THE only two companies in the world which make curling stones are to

merge. Mauchline-based Andrew Kay and Company (Curling Stones) Ltd and

the Bonspiel Curling Stone Company Ltd of Wales are engaged in

negotiations to form one manufacturing operation, still to be named,

which will be based on the Ayrshire site.

Donald Macrae, manager of Kays, said yesterday: ''Both companies have

struggled. It's such a small market. The advantage is we will have just

one set of overheads.''

The Ayrshire company has been in business since 1888 and has recently

been investing in new equipment to update their traditional methods. The

Bonspiel Company have been making stones since 1978 at Deganwy in North

Wales, close to the source of one of the few quarries with rock suitable

for making curling stones.

The Welsh-made stones have acquired a better reputation in recent

years for their uniformity.
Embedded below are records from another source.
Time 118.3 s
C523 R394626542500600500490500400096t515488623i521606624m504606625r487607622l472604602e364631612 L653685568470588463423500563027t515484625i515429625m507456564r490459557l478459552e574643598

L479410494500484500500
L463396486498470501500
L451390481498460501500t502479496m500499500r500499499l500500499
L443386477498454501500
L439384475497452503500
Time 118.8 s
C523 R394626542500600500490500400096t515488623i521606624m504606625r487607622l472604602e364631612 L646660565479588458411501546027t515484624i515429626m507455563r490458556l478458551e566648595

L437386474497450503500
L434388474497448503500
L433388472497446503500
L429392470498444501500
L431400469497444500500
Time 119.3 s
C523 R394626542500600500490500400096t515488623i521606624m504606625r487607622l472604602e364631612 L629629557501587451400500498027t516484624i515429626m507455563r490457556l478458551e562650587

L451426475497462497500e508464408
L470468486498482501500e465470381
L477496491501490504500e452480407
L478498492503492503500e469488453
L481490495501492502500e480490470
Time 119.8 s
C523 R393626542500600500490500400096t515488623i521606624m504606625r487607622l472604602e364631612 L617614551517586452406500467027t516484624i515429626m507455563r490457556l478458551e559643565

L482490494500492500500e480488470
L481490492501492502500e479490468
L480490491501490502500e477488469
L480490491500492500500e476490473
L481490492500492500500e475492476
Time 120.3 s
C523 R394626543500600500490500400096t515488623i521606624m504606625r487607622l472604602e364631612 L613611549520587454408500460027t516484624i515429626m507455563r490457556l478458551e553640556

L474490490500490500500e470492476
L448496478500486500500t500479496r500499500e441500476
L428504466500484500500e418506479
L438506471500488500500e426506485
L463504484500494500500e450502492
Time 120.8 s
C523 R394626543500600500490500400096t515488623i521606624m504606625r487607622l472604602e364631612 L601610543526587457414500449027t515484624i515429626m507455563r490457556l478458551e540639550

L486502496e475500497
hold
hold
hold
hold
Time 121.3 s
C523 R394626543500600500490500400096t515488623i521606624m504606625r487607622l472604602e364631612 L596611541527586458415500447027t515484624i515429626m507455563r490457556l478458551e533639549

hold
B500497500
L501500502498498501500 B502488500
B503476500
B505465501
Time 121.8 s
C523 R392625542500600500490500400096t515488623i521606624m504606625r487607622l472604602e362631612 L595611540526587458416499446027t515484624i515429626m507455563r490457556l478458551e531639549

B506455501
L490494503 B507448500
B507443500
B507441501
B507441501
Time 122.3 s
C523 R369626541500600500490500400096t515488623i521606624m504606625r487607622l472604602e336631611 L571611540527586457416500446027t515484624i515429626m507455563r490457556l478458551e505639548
Manager of the Bonspiel Company, Mike

Hughes, explained the benefits of co-operating. ''We have the modern

equipment, Kays have all the tradition.''

He might have added that only Kays have the rights to obtain granite

from Ailsa Craig, traditionally the source of the best rock. Indeed, at

the turn of the century, when all curlers owned their own stones, most

originated from the island in the Firth of Clyde. The quarries were

abandoned in 1973, but recently new methods have allowed smaller blocks

to be used again. Now, of course, one set of matched stones in an ice

rink serves the needs of many hundreds of curlers. The new rink at East

Kilbride was one of the first to see new stones of characteristic

green-speckled appearance of ''Common Ailsas'' curling down the ice.

The new company plans to concentrate on producing and marketing these

traditional stones in preference to the Welsh ''Blue Trevor'' which will

be gradually phased out. Most of the output will be for export.

The co-operation can only be good for curling, especially if it leads

to security in the supply of stones for a growing sport worldwide. On

the minus side, the future of the sport will rest entirely in the hands

of one small band of craftsmen in an Ayrshire village.